You get the idea. I really laid it on thick. It was an outrageous, lunatic absurdity. Within a few days, I received a message from a man on Facebook.

 “Hello sir, It was a pleasure to have read your work on the world’s first climbing suit. Would you happen to have [the designer’s] contact information that you could share? I work within the space industry and as an experienced climber I trekked to Mt. Everest base camp last November and have been petitioning my contacts with spacesuit designers to have me test their prototype spacesuits on the mountain. But it sounds like [the] AlpineComfortMAX would be a better fit.”

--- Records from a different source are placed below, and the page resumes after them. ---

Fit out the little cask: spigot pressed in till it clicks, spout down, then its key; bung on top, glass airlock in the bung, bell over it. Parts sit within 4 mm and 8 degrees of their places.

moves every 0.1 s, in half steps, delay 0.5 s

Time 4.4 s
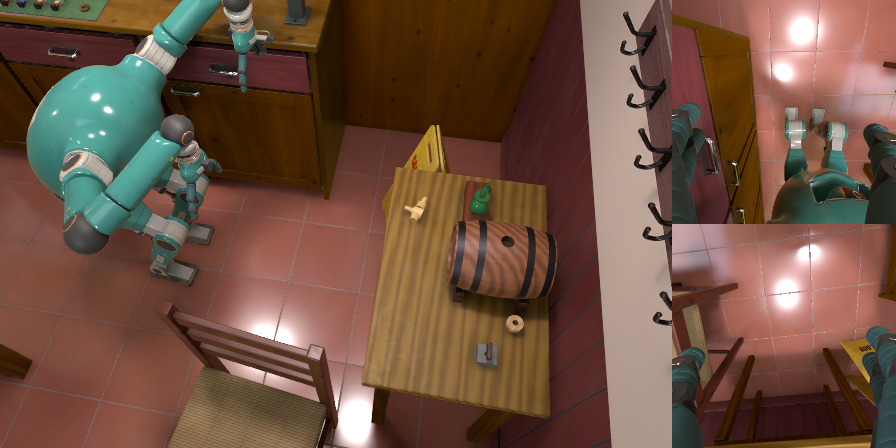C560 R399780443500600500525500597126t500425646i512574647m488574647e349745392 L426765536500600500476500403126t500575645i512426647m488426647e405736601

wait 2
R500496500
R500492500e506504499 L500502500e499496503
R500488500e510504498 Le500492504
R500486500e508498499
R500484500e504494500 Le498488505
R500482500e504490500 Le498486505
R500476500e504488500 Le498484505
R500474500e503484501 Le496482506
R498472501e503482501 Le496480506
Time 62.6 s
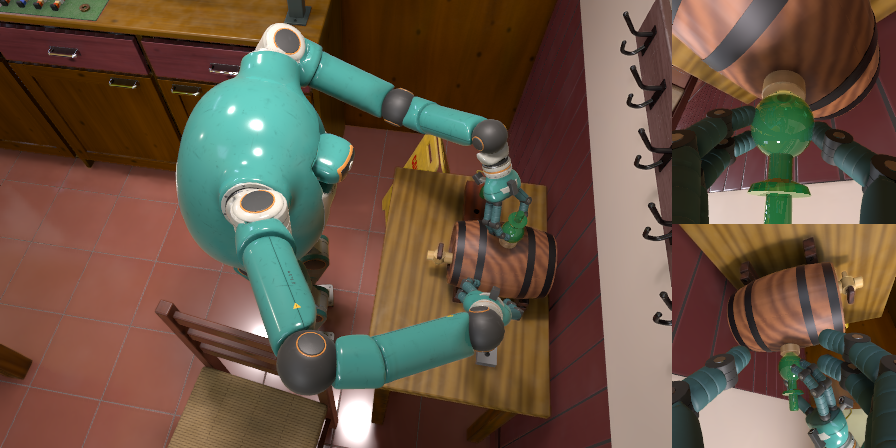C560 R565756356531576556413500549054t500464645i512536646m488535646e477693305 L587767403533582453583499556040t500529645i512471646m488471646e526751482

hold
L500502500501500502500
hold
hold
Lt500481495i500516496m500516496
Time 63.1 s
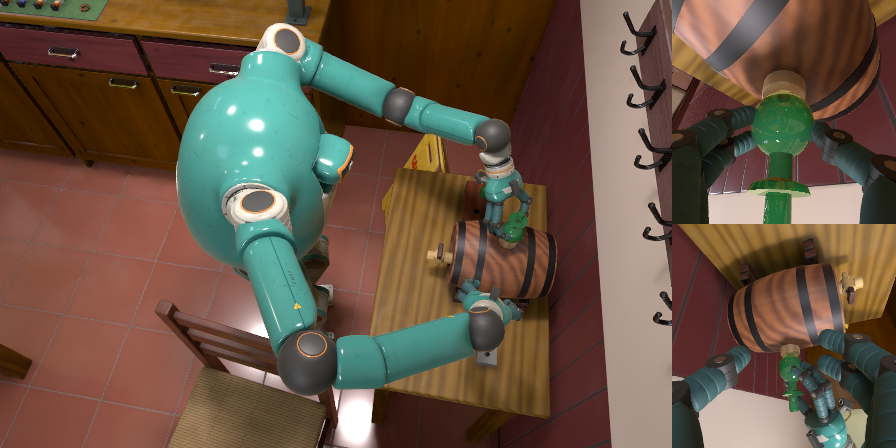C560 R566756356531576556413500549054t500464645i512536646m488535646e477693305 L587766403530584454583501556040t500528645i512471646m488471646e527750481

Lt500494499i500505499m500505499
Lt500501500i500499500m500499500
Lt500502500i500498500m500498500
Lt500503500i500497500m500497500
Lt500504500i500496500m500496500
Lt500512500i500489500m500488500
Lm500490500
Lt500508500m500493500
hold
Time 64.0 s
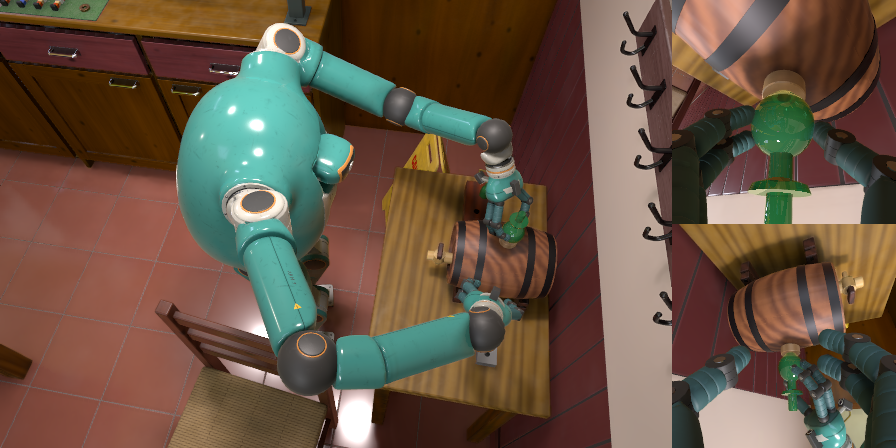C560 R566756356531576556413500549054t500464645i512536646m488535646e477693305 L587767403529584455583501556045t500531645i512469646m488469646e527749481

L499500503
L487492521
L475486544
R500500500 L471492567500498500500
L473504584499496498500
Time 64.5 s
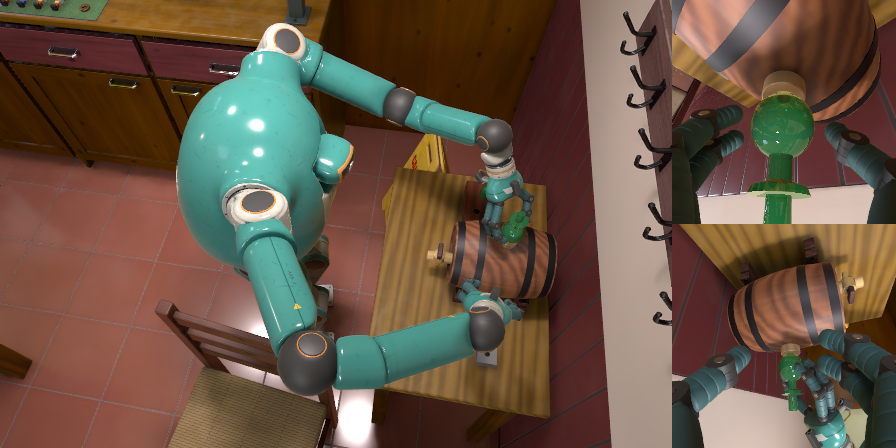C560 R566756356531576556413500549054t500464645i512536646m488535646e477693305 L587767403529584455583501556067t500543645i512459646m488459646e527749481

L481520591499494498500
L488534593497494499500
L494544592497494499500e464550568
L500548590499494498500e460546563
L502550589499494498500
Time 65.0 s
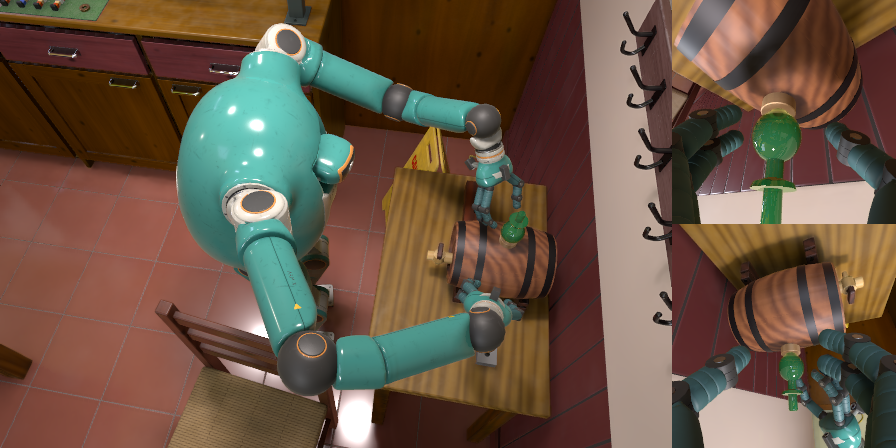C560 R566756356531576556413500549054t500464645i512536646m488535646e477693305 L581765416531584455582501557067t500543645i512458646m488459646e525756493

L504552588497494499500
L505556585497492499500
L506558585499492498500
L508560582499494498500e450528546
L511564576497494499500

Needless to say, I did not respond to this query. It horrified me.

The spirit of adventure, what Mallory was chasing, does not grow on the summit of a mountain or amid the rapids of a river. It grows inside of us and it balloons out of us, and its tendrils run through our culture. We, as a collective—by the places we go and the things we say and post and who we support and follow and how we spend our money and a million other things—choose what the spirit of adventure looks like.

If I were Mallory and Irvine, I would be wondering why my descendants were more obsessed with my 100-year-old, rotting foot than the words that came out of my mouth when I was alive.